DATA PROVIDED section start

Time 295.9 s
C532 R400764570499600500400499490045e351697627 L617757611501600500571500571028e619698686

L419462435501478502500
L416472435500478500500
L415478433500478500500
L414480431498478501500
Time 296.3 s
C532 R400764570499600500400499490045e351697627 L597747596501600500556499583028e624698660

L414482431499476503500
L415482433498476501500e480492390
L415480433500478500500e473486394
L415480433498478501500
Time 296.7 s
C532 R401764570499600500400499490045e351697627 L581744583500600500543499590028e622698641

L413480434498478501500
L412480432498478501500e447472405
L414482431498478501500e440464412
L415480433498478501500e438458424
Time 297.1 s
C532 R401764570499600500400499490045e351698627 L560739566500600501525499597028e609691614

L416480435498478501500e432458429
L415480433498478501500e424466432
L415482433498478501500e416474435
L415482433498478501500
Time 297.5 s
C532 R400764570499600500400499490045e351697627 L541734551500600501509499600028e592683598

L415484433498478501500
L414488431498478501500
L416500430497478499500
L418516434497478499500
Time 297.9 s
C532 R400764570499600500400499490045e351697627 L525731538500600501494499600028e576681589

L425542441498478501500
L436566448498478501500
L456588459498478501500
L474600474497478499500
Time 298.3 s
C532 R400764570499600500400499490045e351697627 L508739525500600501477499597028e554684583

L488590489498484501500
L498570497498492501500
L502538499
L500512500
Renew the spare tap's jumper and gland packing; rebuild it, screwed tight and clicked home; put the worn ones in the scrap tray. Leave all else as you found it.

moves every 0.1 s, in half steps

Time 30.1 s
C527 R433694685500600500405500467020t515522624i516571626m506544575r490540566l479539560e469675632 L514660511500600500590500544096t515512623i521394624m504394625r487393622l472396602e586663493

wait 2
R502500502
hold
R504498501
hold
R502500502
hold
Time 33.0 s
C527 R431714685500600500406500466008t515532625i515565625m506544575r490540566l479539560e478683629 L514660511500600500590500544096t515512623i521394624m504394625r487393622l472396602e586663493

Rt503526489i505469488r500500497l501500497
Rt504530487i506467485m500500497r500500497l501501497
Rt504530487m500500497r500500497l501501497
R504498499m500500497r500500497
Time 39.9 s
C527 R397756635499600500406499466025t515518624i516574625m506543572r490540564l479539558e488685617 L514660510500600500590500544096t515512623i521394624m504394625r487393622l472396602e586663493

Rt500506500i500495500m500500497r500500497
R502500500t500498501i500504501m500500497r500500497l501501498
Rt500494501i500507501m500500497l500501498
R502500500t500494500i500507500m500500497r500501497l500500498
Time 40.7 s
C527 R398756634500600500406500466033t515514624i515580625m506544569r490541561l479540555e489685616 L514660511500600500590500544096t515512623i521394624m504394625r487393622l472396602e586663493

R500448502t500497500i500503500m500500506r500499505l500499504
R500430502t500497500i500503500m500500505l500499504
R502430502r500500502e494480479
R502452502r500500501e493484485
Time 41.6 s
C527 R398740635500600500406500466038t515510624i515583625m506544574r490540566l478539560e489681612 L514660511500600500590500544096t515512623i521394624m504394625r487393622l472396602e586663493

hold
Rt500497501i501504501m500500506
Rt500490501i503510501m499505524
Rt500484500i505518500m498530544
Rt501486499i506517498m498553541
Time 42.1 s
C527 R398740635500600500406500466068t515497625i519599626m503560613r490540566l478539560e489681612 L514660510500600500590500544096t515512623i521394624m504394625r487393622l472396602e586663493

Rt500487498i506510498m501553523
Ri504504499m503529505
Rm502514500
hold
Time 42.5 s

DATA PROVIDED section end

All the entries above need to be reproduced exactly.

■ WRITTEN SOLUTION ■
Time 295.9 s
C532 R400764570499600500400499490045e351697627 L617757611501600500571500571028e619698686

L419462435501478502500
L416472435500478500500
L415478433500478500500
L414480431498478501500
Time 296.3 s
C532 R400764570499600500400499490045e351697627 L597747596501600500556499583028e624698660

L414482431499476503500
L415482433498476501500e480492390
L415480433500478500500e473486394
L415480433498478501500
Time 296.7 s
C532 R401764570499600500400499490045e351697627 L581744583500600500543499590028e622698641

L413480434498478501500
L412480432498478501500e447472405
L414482431498478501500e440464412
L415480433498478501500e438458424
Time 297.1 s
C532 R401764570499600500400499490045e351698627 L560739566500600501525499597028e609691614

L416480435498478501500e432458429
L415480433498478501500e424466432
L415482433498478501500e416474435
L415482433498478501500
Time 297.5 s
C532 R400764570499600500400499490045e351697627 L541734551500600501509499600028e592683598

L415484433498478501500
L414488431498478501500
L416500430497478499500
L418516434497478499500
Time 297.9 s
C532 R400764570499600500400499490045e351697627 L525731538500600501494499600028e576681589

L425542441498478501500
L436566448498478501500
L456588459498478501500
L474600474497478499500
Time 298.3 s
C532 R400764570499600500400499490045e351697627 L508739525500600501477499597028e554684583

L488590489498484501500
L498570497498492501500
L502538499
L500512500
Renew the spare tap's jumper and gland packing; rebuild it, screwed tight and clicked home; put the worn ones in the scrap tray. Leave all else as you found it.

moves every 0.1 s, in half steps

Time 30.1 s
C527 R433694685500600500405500467020t515522624i516571626m506544575r490540566l479539560e469675632 L514660511500600500590500544096t515512623i521394624m504394625r487393622l472396602e586663493

wait 2
R502500502
hold
R504498501
hold
R502500502
hold
Time 33.0 s
C527 R431714685500600500406500466008t515532625i515565625m506544575r490540566l479539560e478683629 L514660511500600500590500544096t515512623i521394624m504394625r487393622l472396602e586663493

Rt503526489i505469488r500500497l501500497
Rt504530487i506467485m500500497r500500497l501501497
Rt504530487m500500497r500500497l501501497
R504498499m500500497r500500497
Time 39.9 s
C527 R397756635499600500406499466025t515518624i516574625m506543572r490540564l479539558e488685617 L514660510500600500590500544096t515512623i521394624m504394625r487393622l472396602e586663493

Rt500506500i500495500m500500497r500500497
R502500500t500498501i500504501m500500497r500500497l501501498
Rt500494501i500507501m500500497l500501498
R502500500t500494500i500507500m500500497r500501497l500500498
Time 40.7 s
C527 R398756634500600500406500466033t515514624i515580625m506544569r490541561l479540555e489685616 L514660511500600500590500544096t515512623i521394624m504394625r487393622l472396602e586663493

R500448502t500497500i500503500m500500506r500499505l500499504
R500430502t500497500i500503500m500500505l500499504
R502430502r500500502e494480479
R502452502r500500501e493484485
Time 41.6 s
C527 R398740635500600500406500466038t515510624i515583625m506544574r490540566l478539560e489681612 L514660511500600500590500544096t515512623i521394624m504394625r487393622l472396602e586663493

hold
Rt500497501i501504501m500500506
Rt500490501i503510501m499505524
Rt500484500i505518500m498530544
Rt501486499i506517498m498553541
Time 42.1 s
C527 R398740635500600500406500466068t515497625i519599626m503560613r490540566l478539560e489681612 L514660510500600500590500544096t515512623i521394624m504394625r487393622l472396602e586663493

Rt500487498i506510498m501553523
Ri504504499m503529505
Rm502514500
hold
Time 42.5 s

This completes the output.